The exact numbers, such as the number of people in a room, have an infinite number of significant figures. Exact numbers are counting up how many of something is present, and they are not measurements made with instruments.

Another example of this is defined numbers, such as 1 foot = 12 inches.

**Examples of exact numbers include**

- Conversions within the American system (such as pounds to ounces, the number of feet in a mile, the number of inches in a foot, etc.).
- Conversions with the metric system (such as kilograms to grams, the number of meters in a kilometre, the number of centimetres in a meter).
- The words per and per cent mean exactly out of one or one hundred, respectively.
- Counted numbers are exact: there are two chairs in the photograph. There are fifteen books on the shelf. Eighty -seven people attended the lecture.

### 7. Measured Numbers

In contrast, measured numbers always have a limited number of significant digits. A mass reported as 0.5 grams is implied to be known to the nearest tenth of a gram and not to the hundredth of a gram.

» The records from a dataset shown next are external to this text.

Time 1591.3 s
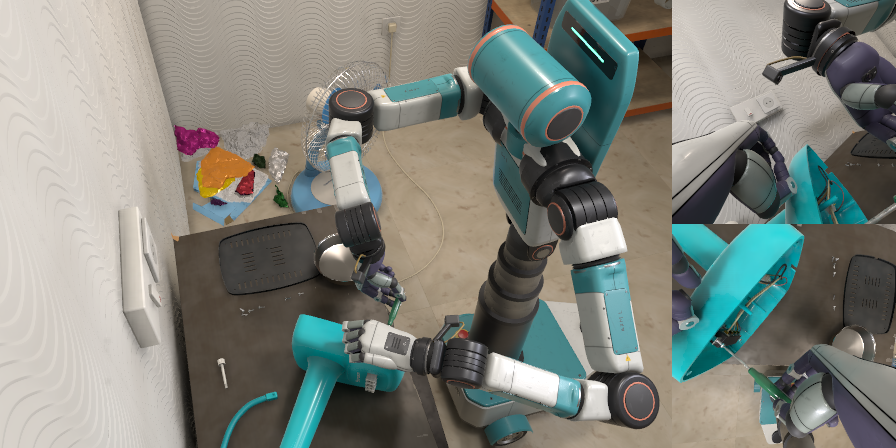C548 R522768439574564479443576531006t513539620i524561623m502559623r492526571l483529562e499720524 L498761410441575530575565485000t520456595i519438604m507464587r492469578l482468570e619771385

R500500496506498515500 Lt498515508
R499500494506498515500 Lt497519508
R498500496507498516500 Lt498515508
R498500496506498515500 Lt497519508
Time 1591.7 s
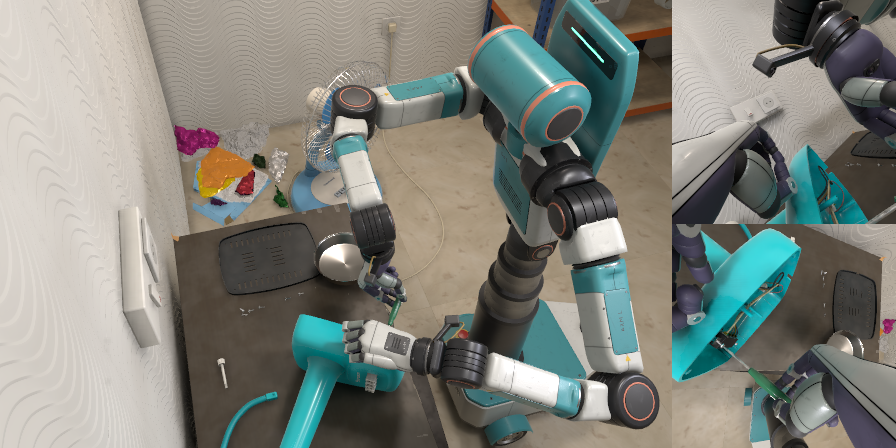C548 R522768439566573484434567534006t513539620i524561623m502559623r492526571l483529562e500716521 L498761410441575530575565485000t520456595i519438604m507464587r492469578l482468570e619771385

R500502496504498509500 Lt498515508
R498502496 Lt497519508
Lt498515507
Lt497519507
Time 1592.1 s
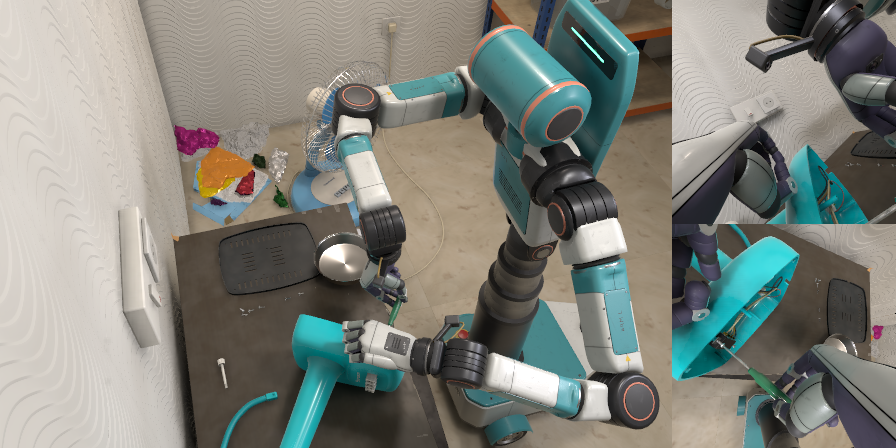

There is a degree of uncertainty any time you measure something.

**For example**, the weight of a particular sample is 0.825 g, but it may actually be 0.828 g or 0.821 g because there is inherent uncertainty involved. On the other hand, because exact numbers are not measured, they have no uncertainty and infinite numbers of significant figures.

Mass is an example of a measured number. When a mass is reported as 0.5237 g, as shown on this scale, it is more precise than a mass reported as 0.5 g.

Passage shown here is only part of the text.